I want to preface my comments by stating first of all, I am not 'siding' with the judge. In fact, the opposite is true. I cannot imagine her taking one child (if she thinks the child is in danger) and not the other. On the other hand, she may think a child that is older may be in school and may not need the supervision that a younger child might.
Also, it concerns me that you comment on putting on a chain and they 'get out'----the reason they are getting out is because they are UNATTENDED---unwatched. And, I don't mean to be critical or unkind--but you need to know that from other people's perspective---mine as a former school teacher, now law student and mom of seven children, what you are describing is NOT normal behavior. I've never had any seven of my children get hurt like you are describing---no broken bones---no burns, no stitches---that doesn't mean this doesn't happen-it just means that the children being watched and supervised can cut DOWN on the incidents of such things happening. The chain on the door keeping them in addresses part of the problem, but just because they are essentially locked in---doesn't mean they are being taken care of, OR watched. Do you understand my point? I am not trying to criticize your parenting--I'm trying to point out a critical difference.
Also, it troubles me a bit that you keep blaming the judge. Her actions may not make sense to you but it is her job to err on the side of safety and keep your child safe when she THINKS you cannot. This doesn't mean you cannot, it means she isn't convinced you can. That's where your part comes in---your compliance with the court order, your parenting classes---all of this demonstrates you willingness to address and understand the problem and for that you are to be commended. But you cannot blame a third party trying to FIX the problem for the fact that the problem exists in the first place---you and your ex are to bear responsibility for this situation even happening. Now--that doesn't mean the judge wasn't unreasonable---I suspect she may have been. But, you need to understand that the responsibility is with you and your ex and the care of these children---that is the catalyst that prompted the judge to get involved in the first place. Understand?

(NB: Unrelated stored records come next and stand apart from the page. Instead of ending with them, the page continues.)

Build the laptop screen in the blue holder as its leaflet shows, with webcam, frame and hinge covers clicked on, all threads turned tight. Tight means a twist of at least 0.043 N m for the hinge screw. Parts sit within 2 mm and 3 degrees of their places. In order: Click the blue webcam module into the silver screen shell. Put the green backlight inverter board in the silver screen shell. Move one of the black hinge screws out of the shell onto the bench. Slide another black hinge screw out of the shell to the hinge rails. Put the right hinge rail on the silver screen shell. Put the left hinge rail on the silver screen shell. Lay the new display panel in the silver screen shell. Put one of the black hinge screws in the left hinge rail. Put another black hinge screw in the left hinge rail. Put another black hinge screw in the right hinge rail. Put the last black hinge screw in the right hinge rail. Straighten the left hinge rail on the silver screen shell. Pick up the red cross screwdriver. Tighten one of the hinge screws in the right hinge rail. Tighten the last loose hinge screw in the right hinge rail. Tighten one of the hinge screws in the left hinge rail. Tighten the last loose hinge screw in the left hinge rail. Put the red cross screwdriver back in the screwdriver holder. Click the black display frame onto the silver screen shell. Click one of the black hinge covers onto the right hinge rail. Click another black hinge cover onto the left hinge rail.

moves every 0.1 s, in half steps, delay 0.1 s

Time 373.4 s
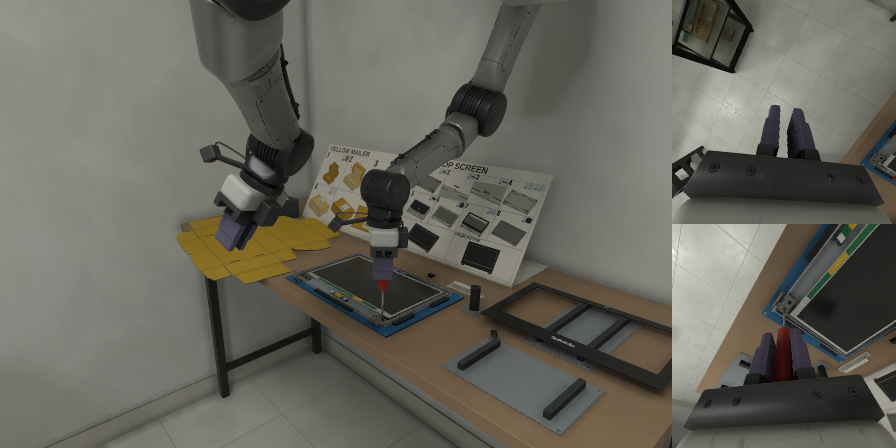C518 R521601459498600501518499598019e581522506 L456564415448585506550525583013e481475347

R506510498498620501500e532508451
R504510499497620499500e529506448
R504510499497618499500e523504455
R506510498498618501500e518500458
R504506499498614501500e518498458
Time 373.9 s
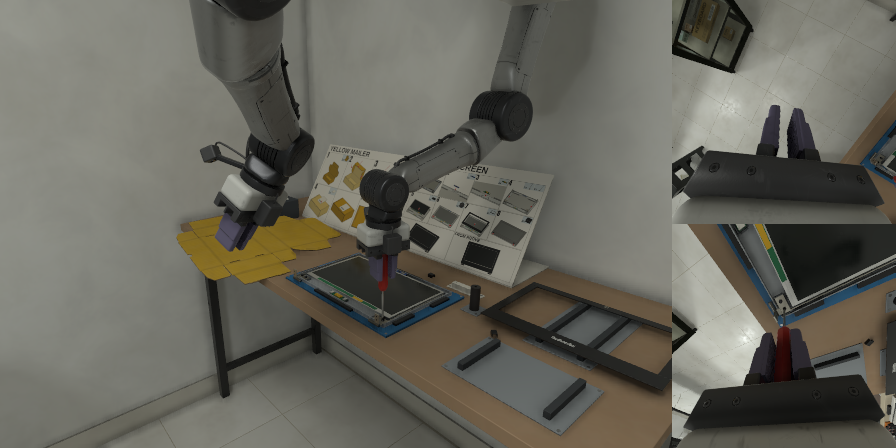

An example: A guy is drunk and he drives. He gets pulled over by a cop. Cop arrests him for DUI. He blames the cop---everything was ok if the cop had just let me drive the next block to his driveway. But, the problem wasn't the cop doing the stop or arresting him--the problem STARTED with his actions---the drinking and driving. The parallel is ---this problem started with two people who need to learn about how to parent--and you are doing that and that is a good thing in your favor. But, don't lay the blame solely at the feet of the judge. Understand?
Do your part---and do as I said, petition the court for a reconsideration of your case. If you are eligible for legal aid, keep asking--keep pestering them, if need be. Don't be rude, but keep calling, seeing them, impressing upon them the importance of this situation. Being persistent speaks to your sincerity and determination to make this situation right.
Also, about the child support--I understand your feelings of frustration being ordered to pay child support when you don't have a job--but think a moment of the situation in reverse. A father who doesn't pay and is out of work? the child STILL has NEEDS. The child still is hungry, needs hot water, clothing, medication, etc. That doesn't stop because you are out of work. In the judges eyes, ordering you to pay is the MOTIVATION to find another job, even if these difficult times financially. And I do know about that---I only taught school for a few years before having my seven children--and I home schooled and did not work out of the home---so we were limited to one income for the majority of those years---so I know how it feels to struggle to get by --and there were times my husband was out of work--with seven children---trust me, I feel your frustration and worry about how to take care of your child when you don't have a job. Now, being a widow with seven school aged children---perhaps I understand even better.
I said all of that to say, your struggle is not unique---it is common and everyone feels it and understands it to some degree.
You are doing well. Asking a judge to recognize that and reward that behavior is not unreasonable. Keep asking legal aid---you never know when they might have a few minutes to give you--if for no other reason than to get you to stop calling and asking for help. (smile).